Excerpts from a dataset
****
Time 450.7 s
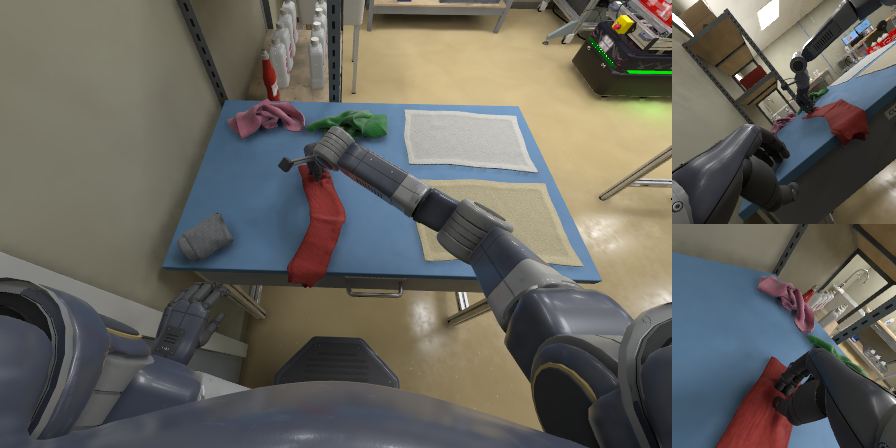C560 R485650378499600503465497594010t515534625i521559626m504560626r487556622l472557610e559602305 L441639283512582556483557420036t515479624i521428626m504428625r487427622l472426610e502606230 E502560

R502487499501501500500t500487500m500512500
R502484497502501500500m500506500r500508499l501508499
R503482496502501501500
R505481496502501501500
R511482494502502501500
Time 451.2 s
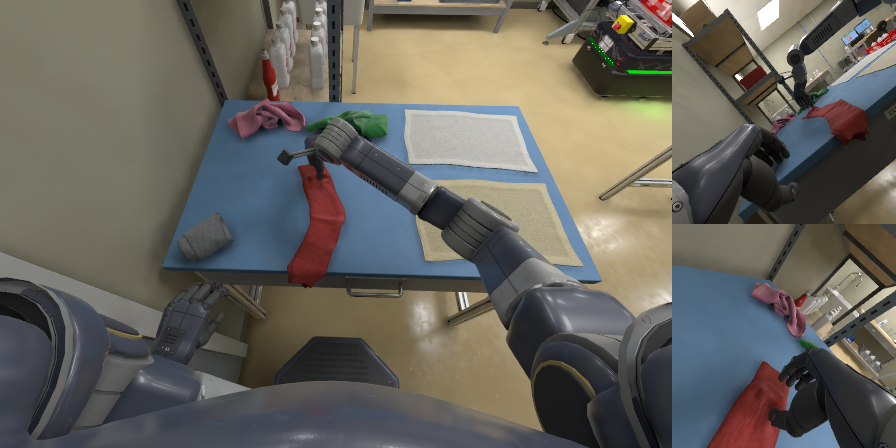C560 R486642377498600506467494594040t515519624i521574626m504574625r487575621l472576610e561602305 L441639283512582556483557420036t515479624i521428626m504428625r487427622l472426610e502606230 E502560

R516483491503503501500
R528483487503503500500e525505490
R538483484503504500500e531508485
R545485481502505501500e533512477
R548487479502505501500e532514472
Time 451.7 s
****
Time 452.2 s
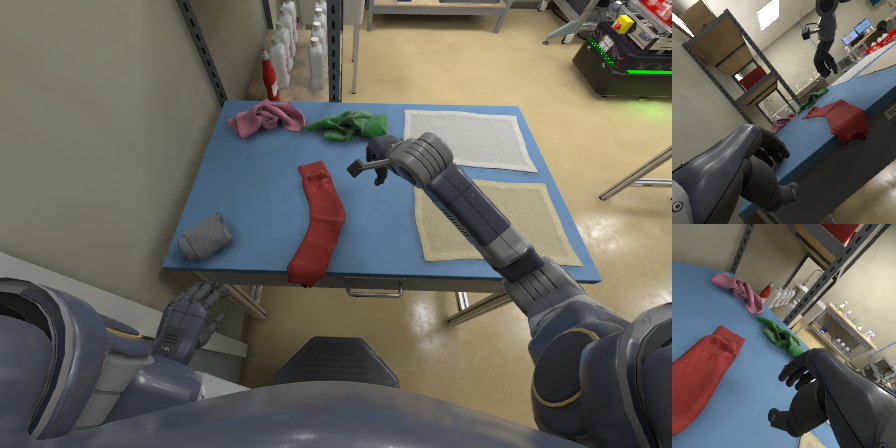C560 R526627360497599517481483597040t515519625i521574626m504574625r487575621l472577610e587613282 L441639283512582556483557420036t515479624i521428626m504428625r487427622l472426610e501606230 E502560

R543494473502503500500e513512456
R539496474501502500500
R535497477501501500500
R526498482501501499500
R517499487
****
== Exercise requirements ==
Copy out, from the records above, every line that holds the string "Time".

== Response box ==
Time 450.7 s
Time 451.2 s
Time 451.7 s
Time 452.2 s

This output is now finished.